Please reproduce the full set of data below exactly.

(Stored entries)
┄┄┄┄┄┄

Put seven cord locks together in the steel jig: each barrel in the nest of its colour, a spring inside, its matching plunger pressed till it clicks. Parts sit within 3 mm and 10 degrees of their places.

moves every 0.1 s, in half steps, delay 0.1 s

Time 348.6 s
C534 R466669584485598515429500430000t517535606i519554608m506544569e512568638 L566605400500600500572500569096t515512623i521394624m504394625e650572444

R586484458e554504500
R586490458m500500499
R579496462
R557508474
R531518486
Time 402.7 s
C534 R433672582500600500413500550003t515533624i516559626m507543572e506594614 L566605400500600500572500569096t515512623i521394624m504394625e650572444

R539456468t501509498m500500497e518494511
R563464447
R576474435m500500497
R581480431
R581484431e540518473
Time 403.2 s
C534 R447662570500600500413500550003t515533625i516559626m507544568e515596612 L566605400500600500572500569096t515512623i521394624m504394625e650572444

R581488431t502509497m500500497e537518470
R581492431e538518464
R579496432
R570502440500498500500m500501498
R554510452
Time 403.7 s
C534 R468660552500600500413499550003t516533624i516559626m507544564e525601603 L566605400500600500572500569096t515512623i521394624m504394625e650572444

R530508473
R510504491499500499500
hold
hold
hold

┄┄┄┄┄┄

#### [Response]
Put seven cord locks together in the steel jig: each barrel in the nest of its colour, a spring inside, its matching plunger pressed till it clicks. Parts sit within 3 mm and 10 degrees of their places.

moves every 0.1 s, in half steps, delay 0.1 s

Time 348.6 s
C534 R466669584485598515429500430000t517535606i519554608m506544569e512568638 L566605400500600500572500569096t515512623i521394624m504394625e650572444

R586484458e554504500
R586490458m500500499
R579496462
R557508474
R531518486
Time 402.7 s
C534 R433672582500600500413500550003t515533624i516559626m507543572e506594614 L566605400500600500572500569096t515512623i521394624m504394625e650572444

R539456468t501509498m500500497e518494511
R563464447
R576474435m500500497
R581480431
R581484431e540518473
Time 403.2 s
C534 R447662570500600500413500550003t515533625i516559626m507544568e515596612 L566605400500600500572500569096t515512623i521394624m504394625e650572444

R581488431t502509497m500500497e537518470
R581492431e538518464
R579496432
R570502440500498500500m500501498
R554510452
Time 403.7 s
C534 R468660552500600500413499550003t516533624i516559626m507544564e525601603 L566605400500600500572500569096t515512623i521394624m504394625e650572444

R530508473
R510504491499500499500
hold
hold
hold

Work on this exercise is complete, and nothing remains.